Felt Competitive with Big Ben

by Bo Marchionte
@bomarchionte | College2Pro.com
Published December 11, 2025, 1:29 PM

Pittsburgh, PA – The last time the Steelers stood on the sport’s biggest stage, it was February 6, 2011, under the glare of Super Bowl XLV in Arlington. And the quarterback who denied Pittsburgh its seventh Lombardi wasn’t a Steelers legend, it was Aaron Rodgers, firing lasers for the Green Bay Packers while collecting the only ring of his Hall of Fame career.

Rodgers was 27 years old, now the four-time league MVP is 42 and on cusp of calling his Hall of Fame career a wrap.

That night in AT&T Stadium marked more than a loss. It quietly opened a drought no one in Pittsburgh believed would stretch this long. A franchise built on parades and permanence, a city that treats Lombardi Trophies like birthrights, has spent more than a decade watching in February instead of playing in the Super Bowl.

Hell, we could mention conference title games or something beyond the wildcard rounds of the NFL playoffs might satisfy some of the fans, who have grown more uncomfortable with the current situation.

So how does this year’s Steelers team compare to the one that fell short against Green Bay?

The 2010 Steelers were a machine structured, hardened, and balanced. That team spoke true to the identity of how the Steelers want to characterize themselves.

Running the football and stellar defense.

They finished the regular season 12–4, controlled games with a defense that allowed just 14.5 points per game and gave almost nothing on the ground.

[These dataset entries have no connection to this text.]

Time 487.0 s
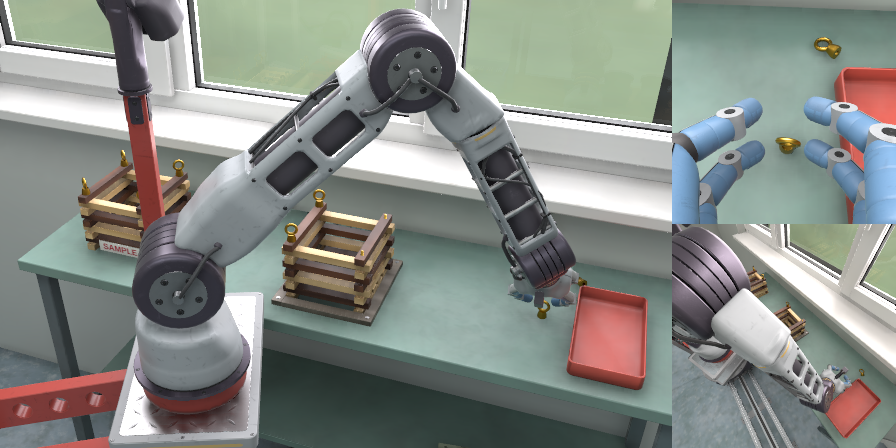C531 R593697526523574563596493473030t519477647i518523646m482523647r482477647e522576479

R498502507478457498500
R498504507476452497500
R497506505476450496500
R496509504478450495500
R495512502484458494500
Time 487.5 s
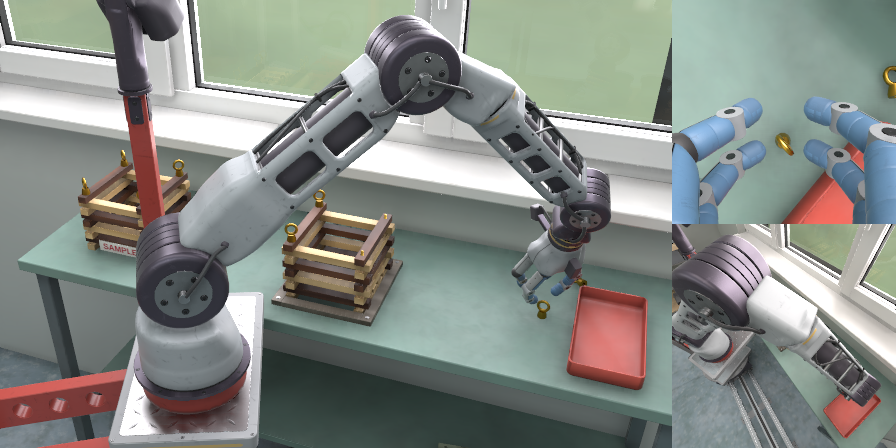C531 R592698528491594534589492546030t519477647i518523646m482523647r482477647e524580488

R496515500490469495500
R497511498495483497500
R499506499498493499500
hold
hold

The current defense is allowing 23.9 points per game, ranking 19th in the league.

The run game ranked 11th in the league with 1,924 yards (120.3) per game. Pittsburgh ranks 29th in yards per game (89.2) in the National Football League.

The emblem on the side of right side of the Steelers helmet is about the only recognizable thing between the Steelers then and the team now.

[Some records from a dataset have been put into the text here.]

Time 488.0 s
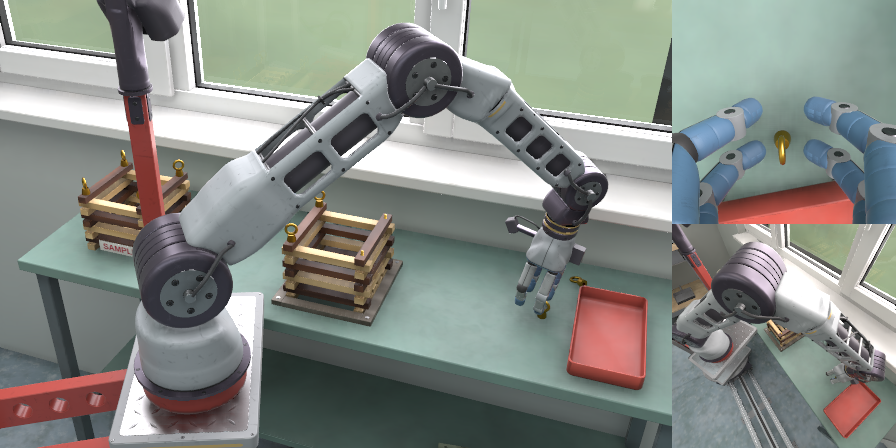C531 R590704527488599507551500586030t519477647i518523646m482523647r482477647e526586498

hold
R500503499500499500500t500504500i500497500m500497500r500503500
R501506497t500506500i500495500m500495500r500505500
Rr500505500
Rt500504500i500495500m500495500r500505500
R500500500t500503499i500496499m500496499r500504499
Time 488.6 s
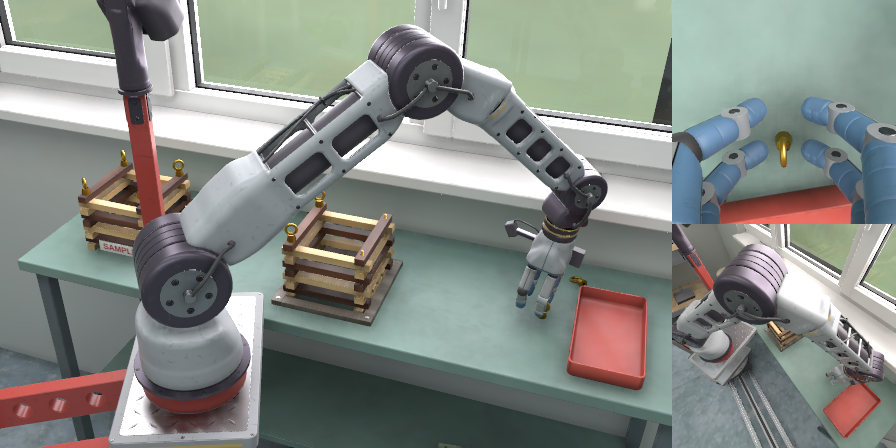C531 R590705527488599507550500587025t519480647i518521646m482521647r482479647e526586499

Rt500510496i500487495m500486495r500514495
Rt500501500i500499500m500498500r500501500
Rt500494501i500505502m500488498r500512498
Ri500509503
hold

The 2010 team smothered opponents squeezed mistakes out of quarterbacks and dictated tempo from the opening snap. With Troy Polamalu roaming, James Harrison and LaMarr Woodley packaging nightmares off the edge, and a secondary that punished every inch of indecision, that defense didn’t just set the tone it was the tone.

And on offense, they complemented that ferocity with efficiency. Ben Roethlisberger threw for over 3,000 yards without needing to carry the entire operation. Rashard Mendenhall churned out 1,200 rushing yards, and arguably one of the most unique receivers in Hines Ward.

Sunday felt scripted, like Pittsburgh already knew how the movie ended.

Today’s Steelers don’t feel like that yet, anyway.

Their record hovers in the seven-win range instead of the dominant 12–4 of old. They score around 24 (23.7) points per game, almost identical to 2010’s offense, but they also give up about the same amount. Their point differential is essentially a wash far from the +143 cushion the 2010 team built over the season.

This defense has stars, no doubt T.J. Watt is elite but it doesn’t strangle teams the way the 2010 unit did. Back then, opponents expected long afternoons. Now, teams see opportunity. Pittsburgh no longer closes every door; instead, they trade punches, hoping their offense can match the moment.

Back then, Pittsburgh rolled into the Super Bowl with a top-five defense, a roster loaded with stars like Troy Polamalu, James Harrison, LaMarr Woodley, Ryan Clark, Ike Taylor.

And that’s another difference.

The 2025 offense leans heavily on the arm and experience of ironically Rodgers, the same quarterback who broke their hearts in 2011. His numbers are steady, his leadership real, but this group hasn’t yet found the automatic chemistry that Roethlisberger’s offense discovered when it mattered most.

If anything defines the contrast between eras, it’s identity.

The 2010 Steelers knew exactly who they were. The 2025 Steelers are still discovering it.

But Pittsburgh fans don’t wait quietly.

Not here.

Not ever.

This is a city that craves Super Bowls, demands dominance, and judges every season by whether another Lombardi is added to the shelf. That’s why comparisons feel heavier now.

That’s why the drought feels louder than ever before. The mirage in the desert, they’re walking and walking but not drinking the water.

If the 2010 team was a finished blueprint, this one is still sketching the outlines. And the only question left is whether they can ink the ending that’s eluded Pittsburgh since the night Aaron Rodgers stole th spotlight in Texas.

The Steelers we’re that good in 2010 and ended up losing 31-25 to the Packers.

In hindsight, that 2010 Steelers roster feels like the franchise’s swan song. The last roar of a dynasty-era organism before it slipped into a world where Super Bowls became memories instead of expectations.

That team was the final bridge between Pittsburgh’s championship identity and the long, grinding stretch of mediocrity that followed. You can trace the shift right back to that night in Arlington.

A once-automatic contender beginning its slow descent into inconsistency, close calls, and seasons defined more by survival than supremacy. It was the moment the Steelers stopped being the team everyone feared in January and quietly relying on the past to remain relevant.